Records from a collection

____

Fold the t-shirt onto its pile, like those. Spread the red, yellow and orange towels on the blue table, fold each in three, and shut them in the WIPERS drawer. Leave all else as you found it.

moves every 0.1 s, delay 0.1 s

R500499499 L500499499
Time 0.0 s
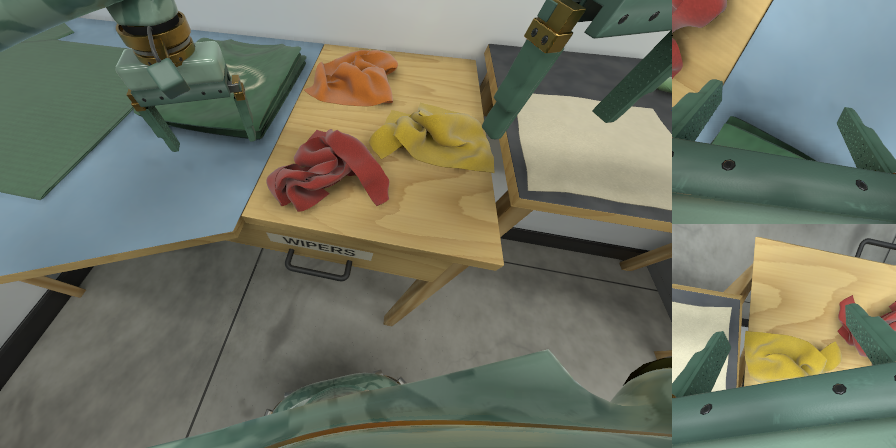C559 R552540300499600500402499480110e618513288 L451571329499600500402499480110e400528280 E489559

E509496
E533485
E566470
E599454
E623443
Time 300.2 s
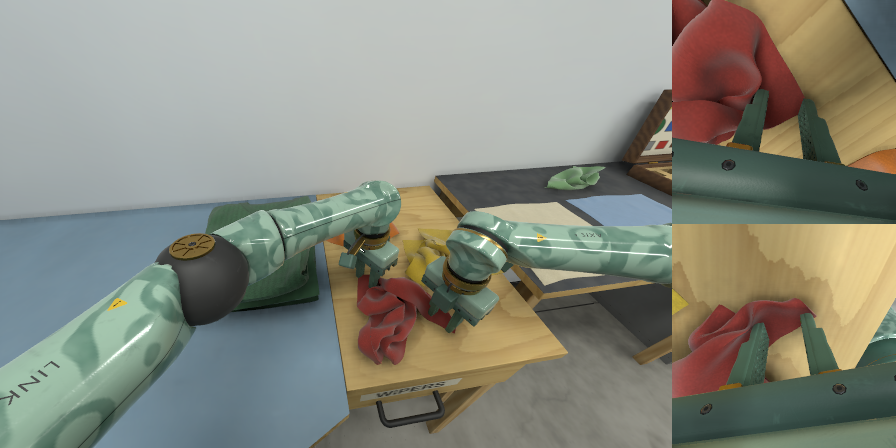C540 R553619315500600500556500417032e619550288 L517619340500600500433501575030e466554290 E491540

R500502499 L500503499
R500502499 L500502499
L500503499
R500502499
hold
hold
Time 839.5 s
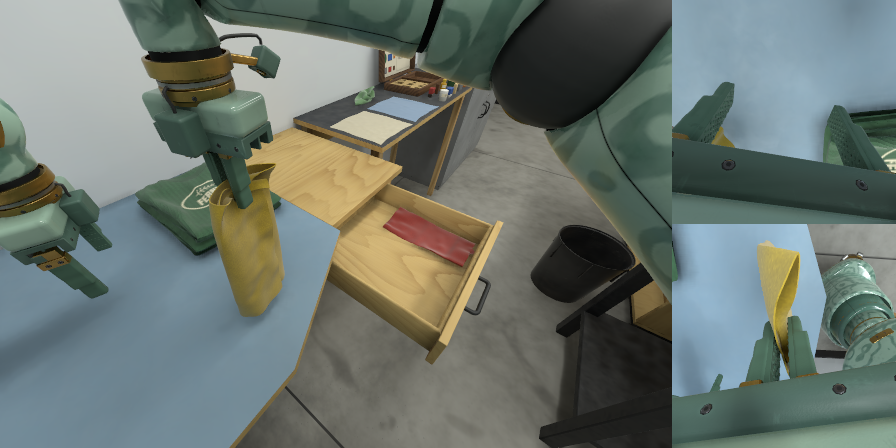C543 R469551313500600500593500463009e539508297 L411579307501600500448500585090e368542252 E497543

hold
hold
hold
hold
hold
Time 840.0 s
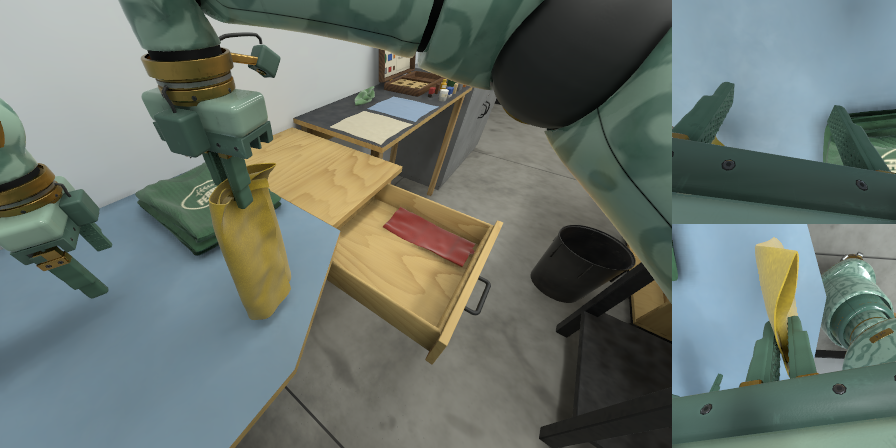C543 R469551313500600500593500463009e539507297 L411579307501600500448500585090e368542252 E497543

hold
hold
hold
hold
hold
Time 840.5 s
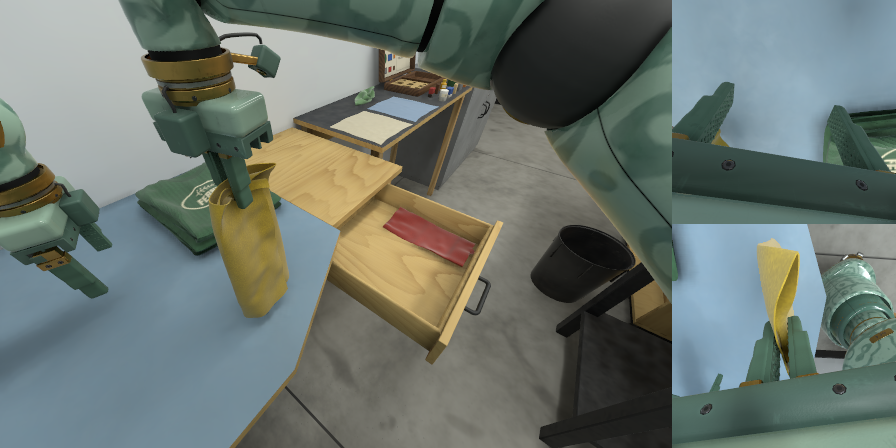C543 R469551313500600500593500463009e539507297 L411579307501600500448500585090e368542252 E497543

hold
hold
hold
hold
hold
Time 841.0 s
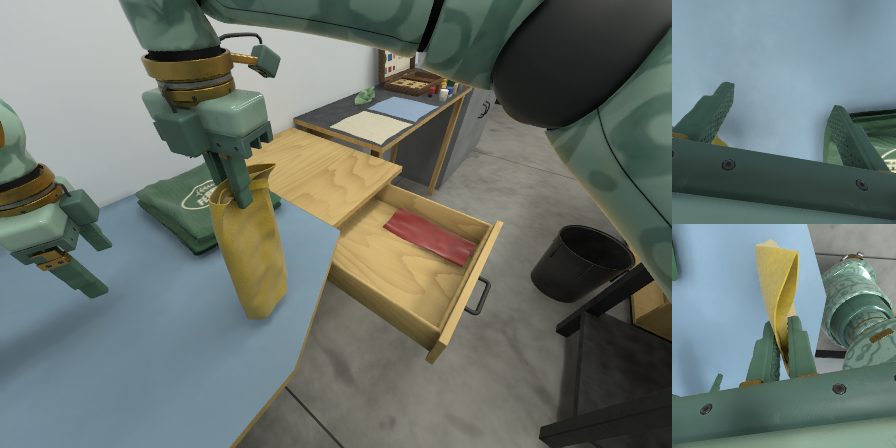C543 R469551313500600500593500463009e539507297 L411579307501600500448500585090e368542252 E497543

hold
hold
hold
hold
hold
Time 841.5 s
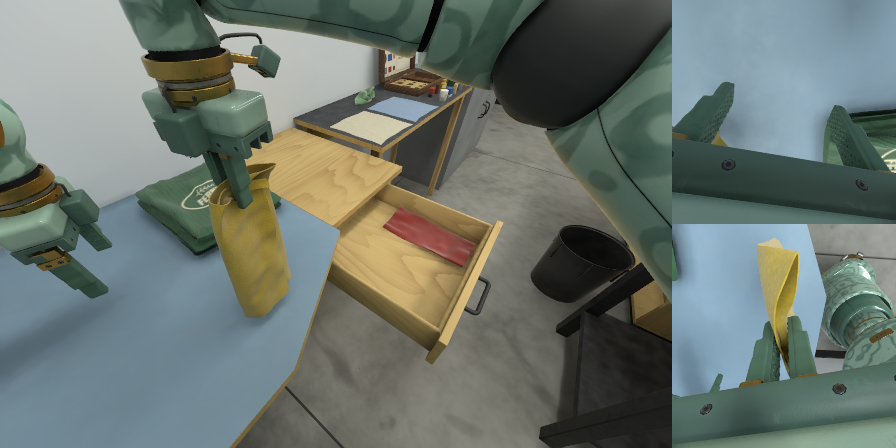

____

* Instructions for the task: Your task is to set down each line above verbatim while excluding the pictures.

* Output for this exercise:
Fold the t-shirt onto its pile, like those. Spread the red, yellow and orange towels on the blue table, fold each in three, and shut them in the WIPERS drawer. Leave all else as you found it.

moves every 0.1 s, delay 0.1 s

R500499499 L500499499
Time 0.0 s
C559 R552540300499600500402499480110e618513288 L451571329499600500402499480110e400528280 E489559

E509496
E533485
E566470
E599454
E623443
Time 300.2 s
C540 R553619315500600500556500417032e619550288 L517619340500600500433501575030e466554290 E491540

R500502499 L500503499
R500502499 L500502499
L500503499
R500502499
hold
hold
Time 839.5 s
C543 R469551313500600500593500463009e539508297 L411579307501600500448500585090e368542252 E497543

hold
hold
hold
hold
hold
Time 840.0 s
C543 R469551313500600500593500463009e539507297 L411579307501600500448500585090e368542252 E497543

hold
hold
hold
hold
hold
Time 840.5 s
C543 R469551313500600500593500463009e539507297 L411579307501600500448500585090e368542252 E497543

hold
hold
hold
hold
hold
Time 841.0 s
C543 R469551313500600500593500463009e539507297 L411579307501600500448500585090e368542252 E497543

hold
hold
hold
hold
hold
Time 841.5 s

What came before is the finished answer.